Migration Watch Paper On The Fiscal Effects Of Immigration To The Uk And The Response From Cream

1. CReAM has responded to our paper by misrepresenting the points we made without answering them[1]. Perhaps this was a ploy to distract attention from the weaknesses we have identified but it is not what we should expect from an academic institution.

2. The Migration Watch analysis is anything but the “violent attack” claimed. On the contrary, It is a careful assessment, prompted initially by the absence of any mention in the abstract of their paper of their finding of a fiscal cost of migration of  £95 billion between 1995 and 2011, and the incongruence between this finding and their conclusion “Overall, our findings draw a positive picture of immigrant contribution”. This  important finding was obscured in CReAM’s report of their research both in their paper and in their media presentation of it.

3. To anyone who has read the MW paper, it will be clear that:

On their first claim that MW asserted that the CReAM report assumed that[Migrant] employees earn the same as the UK-born population:

•          This point was made in respect of CReAM’s allocation of means tested benefits. In CReAM’s estimation of expenditures, by allocating means-tested welfare spending on the basis of recipient share among the migrant and UK-born population while taking no account of the evidence they had of differences in income, CReAM, in effect, assumed that they all earned the same. It is entirely legitimate to draw attention to this assumption and to the fundamental distortion that is likely to result.

•          In assessing CReAM’s estimation of revenues, MW do not say that CReAM treated everyone as earning the same amount. In the preparation of the paper, MW sought to engage with CReAM, and received the response that all of their methodology was in their paper. In fact, CReAM’s paper was silent on how they had treated the self-employed, on whose income it is now clear that they had no data, and had not sought to gather any. MW noted that, in a previous paper on the fiscal effect of immigration, the CReAM authors had described a methodology which by treating self-employed people as if they paid the same amount of income tax, effectively treated all self-employed as earning the same amount. But MW were cautious in their approach and (at para 42) clearly noted in the conditional “If this is what they have done in their present paper ….” .  But MW did not assume this is indeed what was done, and in para 44 they outlined an alternative scenario which CReAM do now, in fact, appear to accept is the methodology they used.  Thus there has been no misapprehension at all – even though CReAM declined MW’s attempts at discussion. And as the MW analysis points out, both methods are likely to result in similar distortion.

 

4. On the second claim that MW had asserted that CReAM had assumed that Self-employed migrants contribute far more than those employed

  • CReAM treat MW’s comment in the summary as if it refers only to income tax. But it is clear to anyone reading the body of the paper that this derives from CReAM attributing a contribution of over £6,000 in Business rates a year (by 2011) to each self-employed migrant. There seems no doubt at all that on this basis alone, CReAM have assumed that self-employed migrants contribute far more than those employed.

 

  • On the income tax point, CReAM’s response confirms that MW had indeed correctly identified the methodology used. But CReAM then assert that ‘since self-employment is more common among recent EEA immigrants than among natives, this choice may lead to an underestimate of total EEA immigrant tax payments, exactly the opposite to what they [MW] claim’. This is simply wrong. The only circumstance in which that could be the result is if the difference between the income of self-employed recent EEA migrants and self-employed UK-born was less than the difference between the income of recent EEA migrants and UK-born who are employees. On the basis of the available evidence – particularly in the form of HMRC’s analysis of self-assessed income tax and income across sectors that is about the least likely scenario possible.

 

5. On the third point: Migrants own the same investments, property and other assets as the UK-born and long-term residents from the day they arrive in the UK.

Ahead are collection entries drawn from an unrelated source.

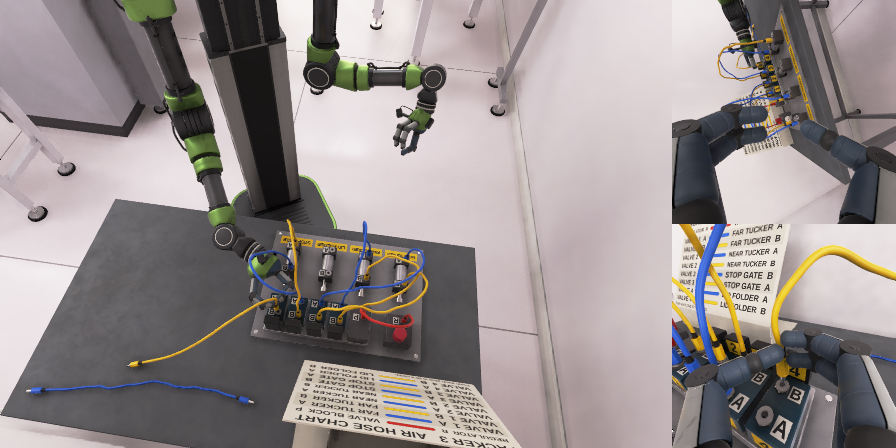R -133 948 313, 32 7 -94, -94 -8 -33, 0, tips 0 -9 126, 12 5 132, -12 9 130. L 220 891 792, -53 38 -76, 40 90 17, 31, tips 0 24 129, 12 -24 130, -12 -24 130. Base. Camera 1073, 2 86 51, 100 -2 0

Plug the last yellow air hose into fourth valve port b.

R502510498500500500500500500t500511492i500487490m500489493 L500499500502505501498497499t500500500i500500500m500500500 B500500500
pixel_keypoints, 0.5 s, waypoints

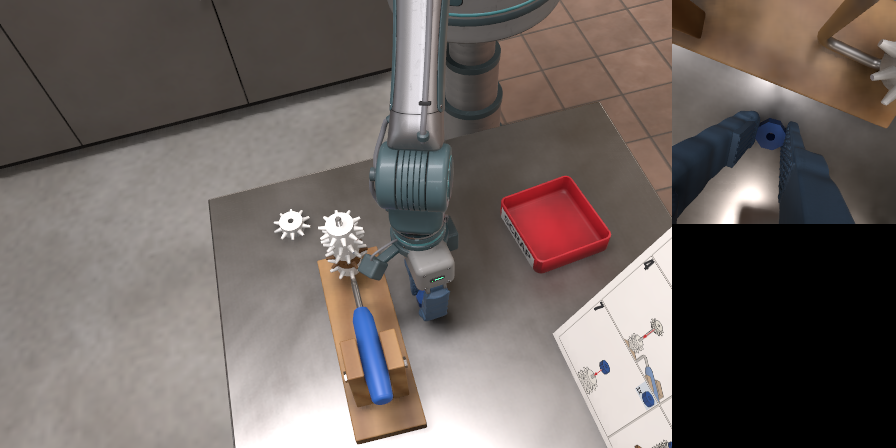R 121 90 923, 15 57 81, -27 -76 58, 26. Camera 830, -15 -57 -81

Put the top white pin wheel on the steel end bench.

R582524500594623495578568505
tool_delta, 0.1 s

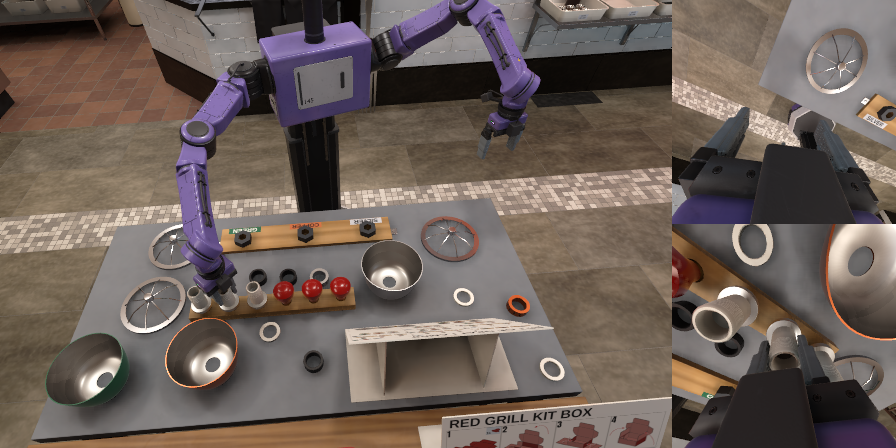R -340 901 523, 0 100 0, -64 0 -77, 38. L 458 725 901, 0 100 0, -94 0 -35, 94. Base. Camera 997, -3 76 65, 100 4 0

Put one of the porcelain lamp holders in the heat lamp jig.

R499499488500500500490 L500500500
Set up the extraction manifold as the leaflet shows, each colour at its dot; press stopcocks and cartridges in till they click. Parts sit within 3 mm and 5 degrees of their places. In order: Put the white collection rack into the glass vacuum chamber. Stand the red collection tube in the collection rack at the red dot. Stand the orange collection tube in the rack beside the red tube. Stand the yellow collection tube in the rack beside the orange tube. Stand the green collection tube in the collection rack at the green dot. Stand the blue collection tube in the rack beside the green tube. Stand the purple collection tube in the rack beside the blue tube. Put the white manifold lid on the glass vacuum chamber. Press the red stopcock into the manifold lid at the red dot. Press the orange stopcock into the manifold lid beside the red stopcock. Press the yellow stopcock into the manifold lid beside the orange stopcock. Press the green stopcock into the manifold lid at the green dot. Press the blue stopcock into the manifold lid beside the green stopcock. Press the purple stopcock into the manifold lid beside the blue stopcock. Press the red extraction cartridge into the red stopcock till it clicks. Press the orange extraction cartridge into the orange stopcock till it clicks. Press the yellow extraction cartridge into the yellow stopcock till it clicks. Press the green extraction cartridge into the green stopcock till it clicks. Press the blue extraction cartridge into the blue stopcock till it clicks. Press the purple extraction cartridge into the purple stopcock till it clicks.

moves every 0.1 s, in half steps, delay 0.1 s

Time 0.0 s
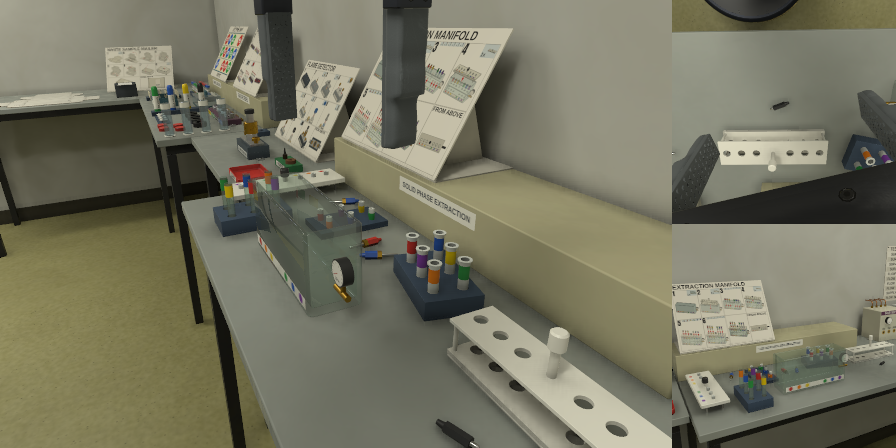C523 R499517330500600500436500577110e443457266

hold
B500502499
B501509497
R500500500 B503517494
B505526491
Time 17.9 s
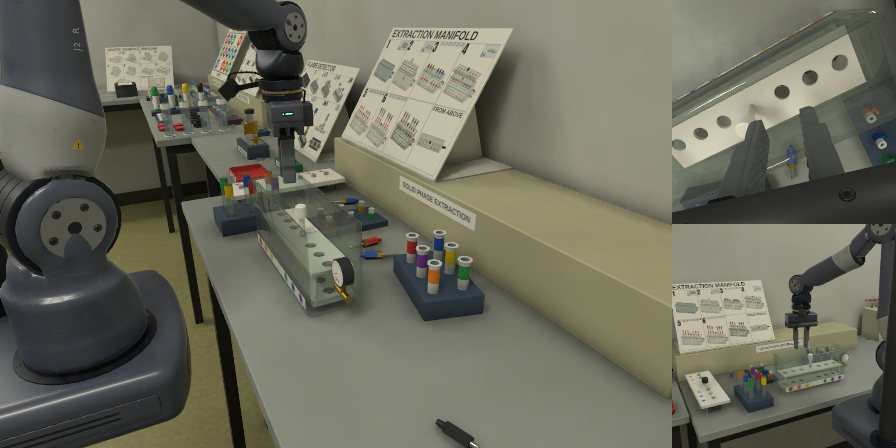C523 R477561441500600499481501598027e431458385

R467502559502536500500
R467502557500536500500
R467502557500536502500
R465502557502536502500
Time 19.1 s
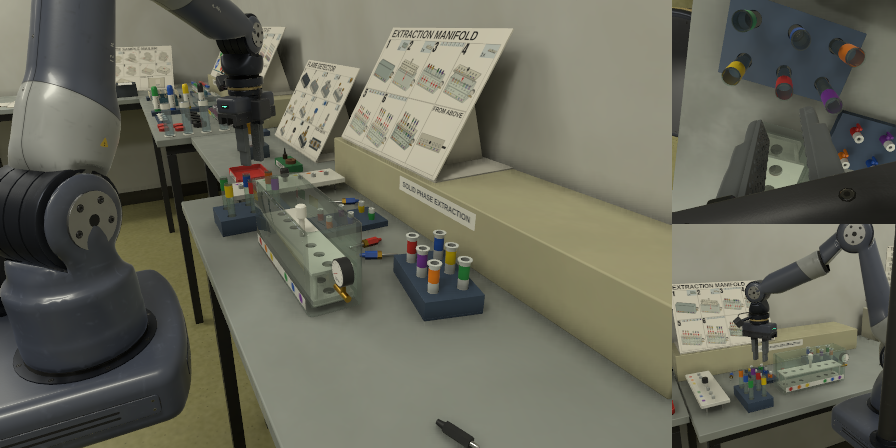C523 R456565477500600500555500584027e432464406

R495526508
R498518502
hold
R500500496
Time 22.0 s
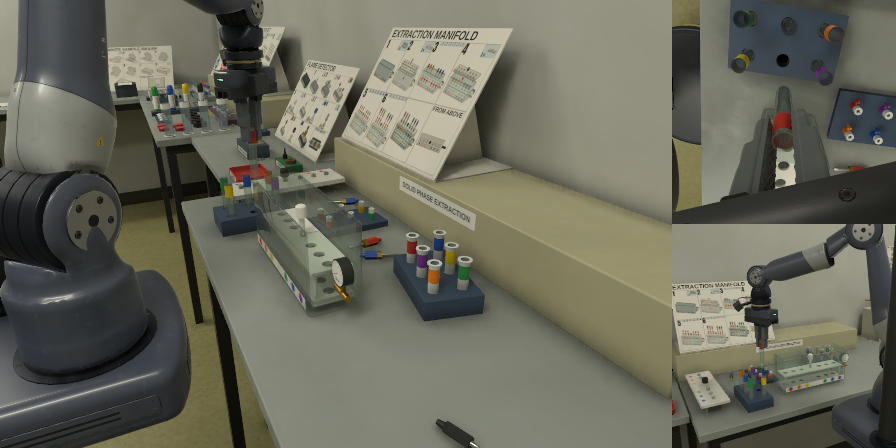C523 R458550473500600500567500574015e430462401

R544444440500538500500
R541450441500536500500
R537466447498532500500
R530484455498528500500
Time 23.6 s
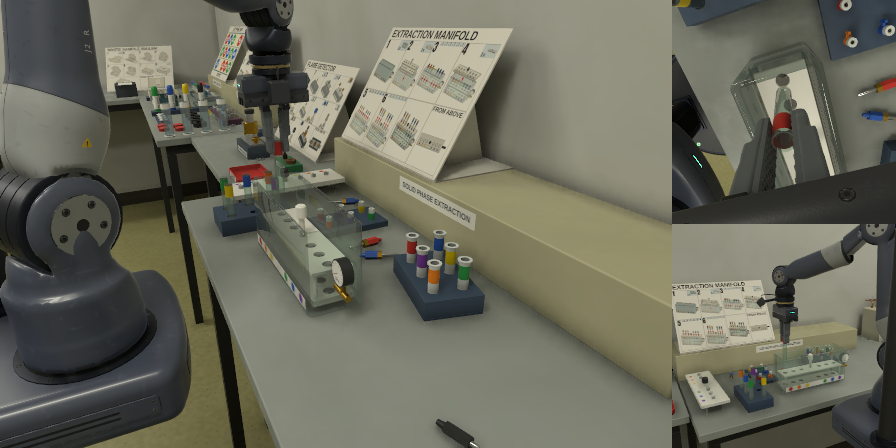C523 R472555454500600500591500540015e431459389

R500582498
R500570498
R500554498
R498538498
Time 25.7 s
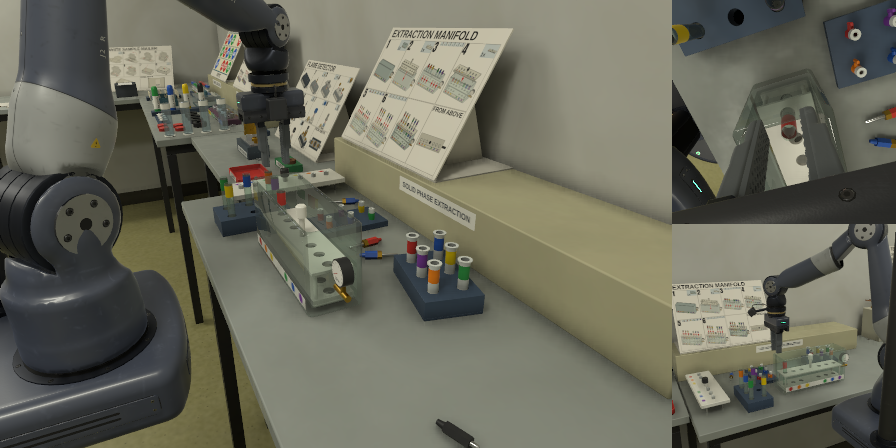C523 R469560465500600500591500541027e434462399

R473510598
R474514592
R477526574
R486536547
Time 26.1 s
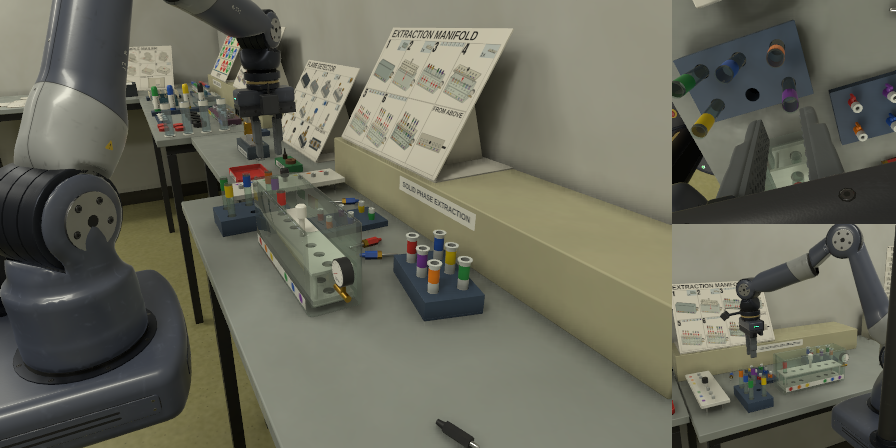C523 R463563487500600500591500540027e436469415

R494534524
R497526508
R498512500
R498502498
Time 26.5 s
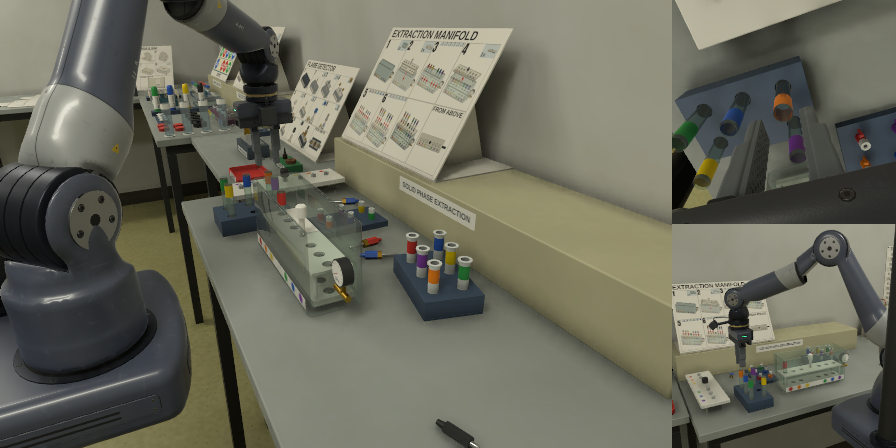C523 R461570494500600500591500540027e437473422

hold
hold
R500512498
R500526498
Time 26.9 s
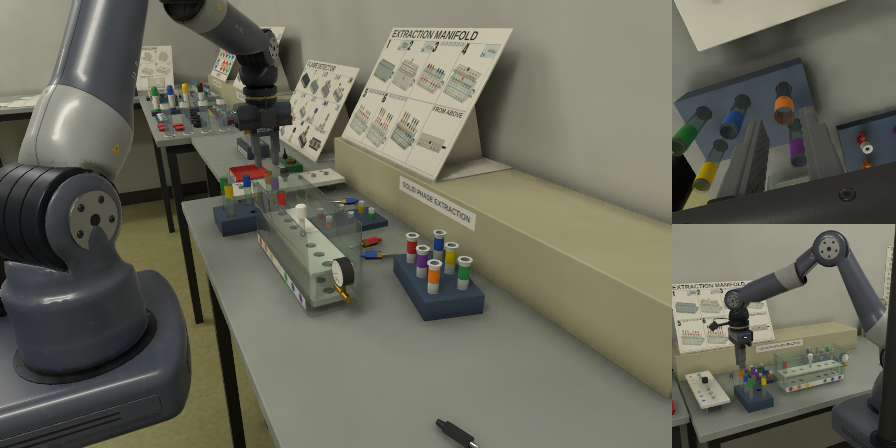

•          CReAM’s previous response merely pointed out that taking ‘an extreme scenario’ for company taxes and Business Rates does not turn their positive result for recent EEA migrants into a negative, although it does for recent non-EEA migrants. Their further reference to it raises two issues.

•          Firstly, the CReAM paper stresses its use of ‘worst-case scenarios’ but it is clear from their treatment of these revenues (and indeed other revenues and expenditures) that is has done no such thing. As MW point out, this stress on ‘worst-case scenarios’ is particularly disingenuous when the CReAM authors used a worse case in their previous paper on the fiscal impact of immigration.

•          Secondly, to say that adjustments of particular discrete revenues or expenditures do not turn the balance from positive to negative simply obscures the point that it is the cumulative and total effect that is what matters.

6. To conclude, having read CReAM’s response, we fully stand by our research that CReAM’s finding that immigrants have cost the tax payer £96 billion between 1995-2011 is likely to a considerable under-estimate, the actual amount being nearer to £148 billion [2].   It would have been better if some commentators had read our report before criticising it.